Possible Duplicate:
How to provide an API client with 1,000,000 database results?
Wondering of the use of Cursors is a good way to implement "paging" using PostgreSQL.
The use case is that we have upwards 100,000 rows that we'd like to make available to our API clients. We thought a good way to make this happen would be to allow the client to request the information in batches ( pages ). The client could request 100 rows at a time. We would return the 100 rows as well as a cursor, then when the client was ready, they could request the next 100 rows using the cursor that we sent to them.
However, I'm a little hazy on how cursors work and exactly how and when cursors should be used:
- Do the cursors require that a database connection be left open?
- Do the cursors run inside a transaction, locking resources until they are "closed"?
- Are there any other "gotchas" that I'm not aware of?
- Is there another, better way that this situation should be handled?
Thanks so much!
Cursors are a reasonable choice for paging in smaller intranet applications that work with large data sets, but you need to be prepared to discard them after a timeout. Users like to wander off, go to lunch, go on holiday for two weeks, etc, and leave their applications running. If it's a web-based app there's even the question of what "running" is and how to tell if the user is still around.
They are not suitable for large-scale applications with high client counts and clients that come and go near-randomly like in web-based apps or web APIs. I would not recommend using cursors in your application unless you have a fairly small client count and very high request rates ... in which case sending tiny batches of rows will be very inefficient and you should think about allowing range-requests etc instead.
Cursors have several costs. If the cursor is not WITH HOLD
you must keep a transaction open. The open transaction can prevent autovacuum from doing its work properly, causing table bloat and other issues. If the cursor is declared WITH HOLD
and the transaction isn't held open you have to pay the cost of materializing and storing a potentially large result set - at least, I think that's how hold cursors work. The alternative is just as bad, keeping the transaction implicitly open until the cursor is destroyed and preventing rows from being cleaned up.
Additionally, if you're using cursors you can't hand connections back to a connection pool. You'll need one connection per client.
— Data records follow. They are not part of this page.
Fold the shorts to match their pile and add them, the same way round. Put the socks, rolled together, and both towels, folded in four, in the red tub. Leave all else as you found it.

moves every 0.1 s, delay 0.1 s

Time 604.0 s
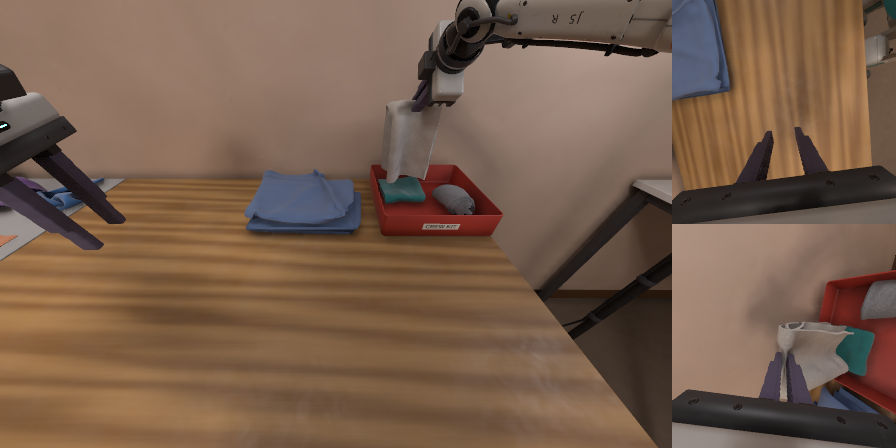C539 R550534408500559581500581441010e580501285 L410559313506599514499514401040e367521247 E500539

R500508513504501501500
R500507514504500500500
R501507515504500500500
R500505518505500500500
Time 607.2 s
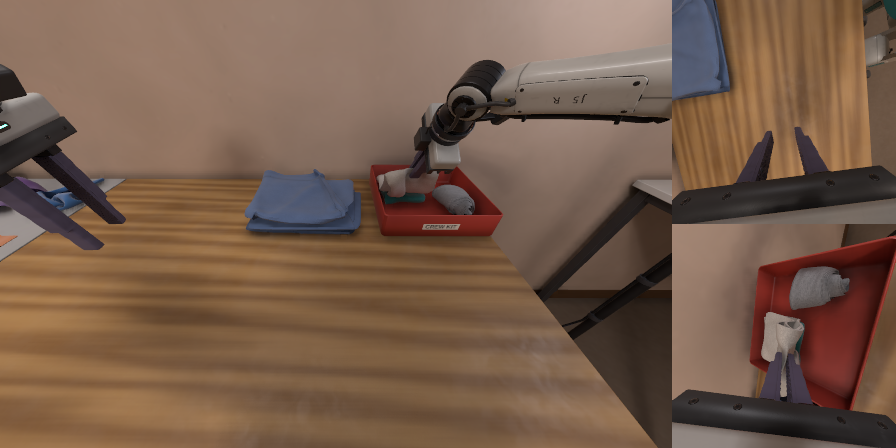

That means more backend resources are used just maintaining session state, and sets a very real upper limit on the number of clients you can handle with a cursor-based approach.
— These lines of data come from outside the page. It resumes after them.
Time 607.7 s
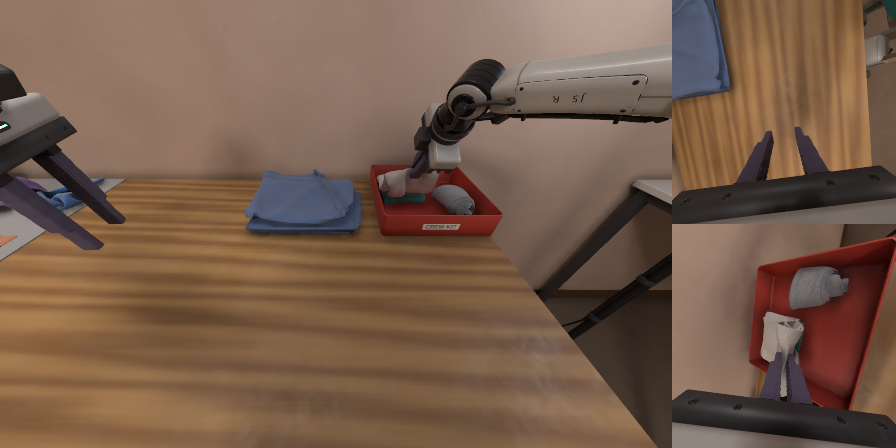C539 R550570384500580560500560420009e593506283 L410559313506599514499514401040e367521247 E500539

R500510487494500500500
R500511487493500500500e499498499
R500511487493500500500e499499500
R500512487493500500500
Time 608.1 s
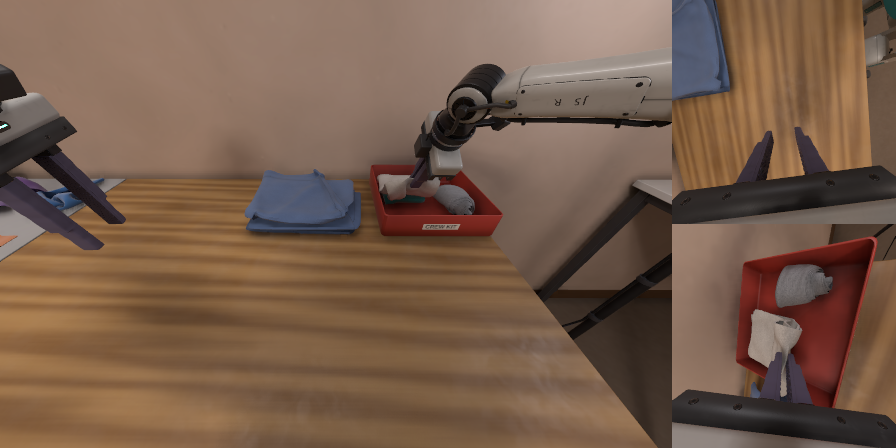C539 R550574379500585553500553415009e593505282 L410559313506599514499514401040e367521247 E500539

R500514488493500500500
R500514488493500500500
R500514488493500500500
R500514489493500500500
There's also the complexity and overhead of managing a stateful, cursor-based setup as compared to a stateless connection-pooling approach with limit and offset. You need to have your application expire cursors after a timeout or you face potentially unbounded resource use on the server, and you need to keep track of which connections have which cursors for which result sets for which users....
In general, despite the fact that it can be quite inefficient, LIMIT
and OFFSET
can be the better solution. It can often be better to search the primary key rather than using OFFSET
, though.
By the way, you were looking at the documentation for cursors in PL/pgSQL. You want normal SQL-level cursors for this job.
Do the cursors require that a database connection be left open?
Yes.
Do the cursors run inside a transaction, locking resources until they
are "closed"?
Yes unless they are WITH HOLD
, in which case they consume other database resources.
Are there any other "gotchas" that I'm not aware of?
Yes, as the above should explain.
For HTTP clients, don't use cursors to implement paging. For scalability, you don't want server resources tied up between requests.
Instead, use LIMIT and OFFSET on your queries; see LIMIT
and OFFSET
in the Pg docs.
But make sure that the indexing on your tables will support efficient queries of this form.
Design a RESTful API, so that the client can invoke the "next_url" (also passed in the response) to get the next set of rows.